ABSTRACT

From the earliest days of cinema, there has been a close relationship between cinema and theatre. True, there was a tendency from the beginning to regard cinema as, par excellence, a realist medium. Lumière's short films of, say, a train entering the station at La Ciotat startled audiences into recognising the then unique power of cinema, which surpassed theatre in its ability not merely to represent but to record, and which surpassed photography by the addition of time, space and movement. Yet, at the same time as Lumière was photographing apparently unstaged events, another Frenchman, Méliès, saw cinema's potential as that of augmenting the marvels of theatre, or more particularly of the music hall. His aim was to outstrip the music-hall conjuror with the trompe-l'oeil trickery opened up by such cinematic techniques as editing. Rather than photographing everyday events, he would film his actors on such then fantastic exploits as a trip by rocket to the moon. Film studies, thanks to André Bazin, however, are inclined to question whether the seeming dichotomy between these kinds of cinema is valid.

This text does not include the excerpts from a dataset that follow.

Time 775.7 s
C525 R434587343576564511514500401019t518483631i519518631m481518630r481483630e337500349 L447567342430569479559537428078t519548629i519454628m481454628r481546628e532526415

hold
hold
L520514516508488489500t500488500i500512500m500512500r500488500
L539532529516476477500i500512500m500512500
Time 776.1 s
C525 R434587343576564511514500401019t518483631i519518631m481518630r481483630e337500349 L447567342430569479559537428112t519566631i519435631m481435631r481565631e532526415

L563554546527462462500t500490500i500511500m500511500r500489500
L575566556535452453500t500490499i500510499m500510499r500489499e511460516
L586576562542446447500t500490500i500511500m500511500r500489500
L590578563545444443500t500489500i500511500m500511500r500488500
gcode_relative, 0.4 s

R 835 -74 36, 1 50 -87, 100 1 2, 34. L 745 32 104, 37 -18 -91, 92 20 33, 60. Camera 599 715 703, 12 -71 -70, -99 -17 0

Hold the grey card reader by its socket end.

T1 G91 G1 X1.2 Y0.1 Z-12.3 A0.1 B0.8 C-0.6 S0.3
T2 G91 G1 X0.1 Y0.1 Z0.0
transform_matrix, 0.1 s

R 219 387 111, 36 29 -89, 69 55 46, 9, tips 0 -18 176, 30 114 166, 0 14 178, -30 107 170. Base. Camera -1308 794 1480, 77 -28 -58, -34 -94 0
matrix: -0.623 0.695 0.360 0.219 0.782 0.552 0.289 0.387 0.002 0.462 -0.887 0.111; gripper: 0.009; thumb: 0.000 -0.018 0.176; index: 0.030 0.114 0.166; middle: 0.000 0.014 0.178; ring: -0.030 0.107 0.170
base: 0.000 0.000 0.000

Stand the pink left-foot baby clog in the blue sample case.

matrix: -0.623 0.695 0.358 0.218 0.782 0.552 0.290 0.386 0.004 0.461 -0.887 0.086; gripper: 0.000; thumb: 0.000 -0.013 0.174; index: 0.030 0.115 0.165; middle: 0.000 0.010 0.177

In Bazin's view, there is an essential realism in the medium of cinema which is as important in audience reception of the fantasy film as of the documentary. While Bazin's conception of cinema's essence has been repeatedly attacked by semioticians, for example, his questioning of the traditional Lumière/Méliès dichotomy remains valuable. If Méliès should be identified with what might loosely be termed a theatrical tendency in cinema, even Bazin's essentialism does not prevent the accommodation of both the theatrical and documentary tendencies under the heading of ‘true’ (for Bazin, realist) cinema. Moreover, it has been argued by Vardac 1 , for example, that nineteenth-century drama and staging were marked by a striving towards a union of romanticism and realism, by which the glamorous or spectacular-ideas of playwrights were to be rendered credible in performance. If this is so, cinema in its beginnings can be discerned as the fulfilment and extension of romantic — realist stage practice. Not only need there be no unbridgeable gulf between theatre and cinema, but Méliès' sort of cinema is thus born from the dreams and needs of dramatists and stage directors.